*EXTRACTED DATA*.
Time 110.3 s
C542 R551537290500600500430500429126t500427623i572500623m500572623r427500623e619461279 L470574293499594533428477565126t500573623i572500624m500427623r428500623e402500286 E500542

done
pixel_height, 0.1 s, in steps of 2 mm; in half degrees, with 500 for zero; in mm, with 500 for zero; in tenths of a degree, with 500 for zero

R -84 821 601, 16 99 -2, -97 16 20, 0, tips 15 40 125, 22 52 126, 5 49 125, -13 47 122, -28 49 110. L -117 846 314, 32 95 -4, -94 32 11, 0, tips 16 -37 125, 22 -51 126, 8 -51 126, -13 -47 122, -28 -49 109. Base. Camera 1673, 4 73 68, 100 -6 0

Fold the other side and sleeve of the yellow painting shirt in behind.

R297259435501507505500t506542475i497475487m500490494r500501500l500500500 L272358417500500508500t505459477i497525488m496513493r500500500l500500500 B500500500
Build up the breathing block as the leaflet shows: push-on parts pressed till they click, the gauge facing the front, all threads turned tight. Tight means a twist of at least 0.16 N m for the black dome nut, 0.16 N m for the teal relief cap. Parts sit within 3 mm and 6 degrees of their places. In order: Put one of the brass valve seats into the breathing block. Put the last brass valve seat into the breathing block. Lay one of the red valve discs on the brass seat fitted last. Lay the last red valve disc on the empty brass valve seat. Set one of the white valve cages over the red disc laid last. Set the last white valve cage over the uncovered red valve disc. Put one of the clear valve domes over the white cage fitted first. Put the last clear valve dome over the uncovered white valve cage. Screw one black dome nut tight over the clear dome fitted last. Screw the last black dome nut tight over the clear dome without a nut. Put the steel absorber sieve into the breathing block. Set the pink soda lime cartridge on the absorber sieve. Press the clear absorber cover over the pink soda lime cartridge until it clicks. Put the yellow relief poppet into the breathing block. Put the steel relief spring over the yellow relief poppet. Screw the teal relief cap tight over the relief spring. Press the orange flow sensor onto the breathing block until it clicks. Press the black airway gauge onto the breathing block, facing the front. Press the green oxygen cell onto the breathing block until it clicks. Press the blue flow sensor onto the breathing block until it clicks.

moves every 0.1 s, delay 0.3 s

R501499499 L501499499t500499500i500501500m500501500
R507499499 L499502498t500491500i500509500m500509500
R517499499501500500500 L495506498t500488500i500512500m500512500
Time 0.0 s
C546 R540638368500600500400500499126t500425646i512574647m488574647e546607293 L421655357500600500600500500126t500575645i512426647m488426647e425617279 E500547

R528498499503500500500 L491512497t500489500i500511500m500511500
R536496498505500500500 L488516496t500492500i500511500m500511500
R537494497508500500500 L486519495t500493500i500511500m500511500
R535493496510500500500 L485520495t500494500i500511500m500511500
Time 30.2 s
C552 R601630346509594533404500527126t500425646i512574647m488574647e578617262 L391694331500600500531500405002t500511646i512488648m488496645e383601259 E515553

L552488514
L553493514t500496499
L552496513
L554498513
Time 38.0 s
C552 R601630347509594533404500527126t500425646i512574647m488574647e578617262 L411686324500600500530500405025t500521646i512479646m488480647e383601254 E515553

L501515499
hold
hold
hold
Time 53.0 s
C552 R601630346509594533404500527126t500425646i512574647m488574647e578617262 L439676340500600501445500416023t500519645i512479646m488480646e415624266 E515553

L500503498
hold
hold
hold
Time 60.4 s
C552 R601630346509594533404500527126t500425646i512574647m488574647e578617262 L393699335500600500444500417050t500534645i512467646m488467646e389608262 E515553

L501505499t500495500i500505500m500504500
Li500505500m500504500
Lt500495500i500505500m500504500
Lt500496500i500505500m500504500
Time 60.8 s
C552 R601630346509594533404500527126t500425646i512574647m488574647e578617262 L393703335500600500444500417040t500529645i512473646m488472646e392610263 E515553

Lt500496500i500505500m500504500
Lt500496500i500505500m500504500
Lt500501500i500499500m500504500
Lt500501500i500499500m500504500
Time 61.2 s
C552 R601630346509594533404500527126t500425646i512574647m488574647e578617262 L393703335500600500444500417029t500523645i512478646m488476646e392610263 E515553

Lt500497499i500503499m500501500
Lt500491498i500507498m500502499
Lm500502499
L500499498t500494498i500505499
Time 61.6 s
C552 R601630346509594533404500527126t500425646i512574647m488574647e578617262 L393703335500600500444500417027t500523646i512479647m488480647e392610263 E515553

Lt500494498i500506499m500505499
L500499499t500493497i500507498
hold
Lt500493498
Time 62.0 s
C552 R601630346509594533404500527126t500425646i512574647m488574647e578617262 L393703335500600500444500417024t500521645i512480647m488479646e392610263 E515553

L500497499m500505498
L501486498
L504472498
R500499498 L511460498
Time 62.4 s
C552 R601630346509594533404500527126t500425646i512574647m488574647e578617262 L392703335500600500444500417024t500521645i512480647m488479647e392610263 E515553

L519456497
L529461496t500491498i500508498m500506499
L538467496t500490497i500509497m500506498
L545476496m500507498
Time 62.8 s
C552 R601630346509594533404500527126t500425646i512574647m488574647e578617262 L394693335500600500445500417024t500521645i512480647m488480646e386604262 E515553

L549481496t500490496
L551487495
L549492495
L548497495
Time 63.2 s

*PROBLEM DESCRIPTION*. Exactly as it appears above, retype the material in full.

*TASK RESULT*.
Time 110.3 s
C542 R551537290500600500430500429126t500427623i572500623m500572623r427500623e619461279 L470574293499594533428477565126t500573623i572500624m500427623r428500623e402500286 E500542

done
pixel_height, 0.1 s, in steps of 2 mm; in half degrees, with 500 for zero; in mm, with 500 for zero; in tenths of a degree, with 500 for zero

R -84 821 601, 16 99 -2, -97 16 20, 0, tips 15 40 125, 22 52 126, 5 49 125, -13 47 122, -28 49 110. L -117 846 314, 32 95 -4, -94 32 11, 0, tips 16 -37 125, 22 -51 126, 8 -51 126, -13 -47 122, -28 -49 109. Base. Camera 1673, 4 73 68, 100 -6 0

Fold the other side and sleeve of the yellow painting shirt in behind.

R297259435501507505500t506542475i497475487m500490494r500501500l500500500 L272358417500500508500t505459477i497525488m496513493r500500500l500500500 B500500500
Build up the breathing block as the leaflet shows: push-on parts pressed till they click, the gauge facing the front, all threads turned tight. Tight means a twist of at least 0.16 N m for the black dome nut, 0.16 N m for the teal relief cap. Parts sit within 3 mm and 6 degrees of their places. In order: Put one of the brass valve seats into the breathing block. Put the last brass valve seat into the breathing block. Lay one of the red valve discs on the brass seat fitted last. Lay the last red valve disc on the empty brass valve seat. Set one of the white valve cages over the red disc laid last. Set the last white valve cage over the uncovered red valve disc. Put one of the clear valve domes over the white cage fitted first. Put the last clear valve dome over the uncovered white valve cage. Screw one black dome nut tight over the clear dome fitted last. Screw the last black dome nut tight over the clear dome without a nut. Put the steel absorber sieve into the breathing block. Set the pink soda lime cartridge on the absorber sieve. Press the clear absorber cover over the pink soda lime cartridge until it clicks. Put the yellow relief poppet into the breathing block. Put the steel relief spring over the yellow relief poppet. Screw the teal relief cap tight over the relief spring. Press the orange flow sensor onto the breathing block until it clicks. Press the black airway gauge onto the breathing block, facing the front. Press the green oxygen cell onto the breathing block until it clicks. Press the blue flow sensor onto the breathing block until it clicks.

moves every 0.1 s, delay 0.3 s

R501499499 L501499499t500499500i500501500m500501500
R507499499 L499502498t500491500i500509500m500509500
R517499499501500500500 L495506498t500488500i500512500m500512500
Time 0.0 s
C546 R540638368500600500400500499126t500425646i512574647m488574647e546607293 L421655357500600500600500500126t500575645i512426647m488426647e425617279 E500547

R528498499503500500500 L491512497t500489500i500511500m500511500
R536496498505500500500 L488516496t500492500i500511500m500511500
R537494497508500500500 L486519495t500493500i500511500m500511500
R535493496510500500500 L485520495t500494500i500511500m500511500
Time 30.2 s
C552 R601630346509594533404500527126t500425646i512574647m488574647e578617262 L391694331500600500531500405002t500511646i512488648m488496645e383601259 E515553

L552488514
L553493514t500496499
L552496513
L554498513
Time 38.0 s
C552 R601630347509594533404500527126t500425646i512574647m488574647e578617262 L411686324500600500530500405025t500521646i512479646m488480647e383601254 E515553

L501515499
hold
hold
hold
Time 53.0 s
C552 R601630346509594533404500527126t500425646i512574647m488574647e578617262 L439676340500600501445500416023t500519645i512479646m488480646e415624266 E515553

L500503498
hold
hold
hold
Time 60.4 s
C552 R601630346509594533404500527126t500425646i512574647m488574647e578617262 L393699335500600500444500417050t500534645i512467646m488467646e389608262 E515553

L501505499t500495500i500505500m500504500
Li500505500m500504500
Lt500495500i500505500m500504500
Lt500496500i500505500m500504500
Time 60.8 s
C552 R601630346509594533404500527126t500425646i512574647m488574647e578617262 L393703335500600500444500417040t500529645i512473646m488472646e392610263 E515553

Lt500496500i500505500m500504500
Lt500496500i500505500m500504500
Lt500501500i500499500m500504500
Lt500501500i500499500m500504500
Time 61.2 s
C552 R601630346509594533404500527126t500425646i512574647m488574647e578617262 L393703335500600500444500417029t500523645i512478646m488476646e392610263 E515553

Lt500497499i500503499m500501500
Lt500491498i500507498m500502499
Lm500502499
L500499498t500494498i500505499
Time 61.6 s
C552 R601630346509594533404500527126t500425646i512574647m488574647e578617262 L393703335500600500444500417027t500523646i512479647m488480647e392610263 E515553

Lt500494498i500506499m500505499
L500499499t500493497i500507498
hold
Lt500493498
Time 62.0 s
C552 R601630346509594533404500527126t500425646i512574647m488574647e578617262 L393703335500600500444500417024t500521645i512480647m488479646e392610263 E515553

L500497499m500505498
L501486498
L504472498
R500499498 L511460498
Time 62.4 s
C552 R601630346509594533404500527126t500425646i512574647m488574647e578617262 L392703335500600500444500417024t500521645i512480647m488479647e392610263 E515553

L519456497
L529461496t500491498i500508498m500506499
L538467496t500490497i500509497m500506498
L545476496m500507498
Time 62.8 s
C552 R601630346509594533404500527126t500425646i512574647m488574647e578617262 L394693335500600500445500417024t500521645i512480647m488480646e386604262 E515553

L549481496t500490496
L551487495
L549492495
L548497495
Time 63.2 s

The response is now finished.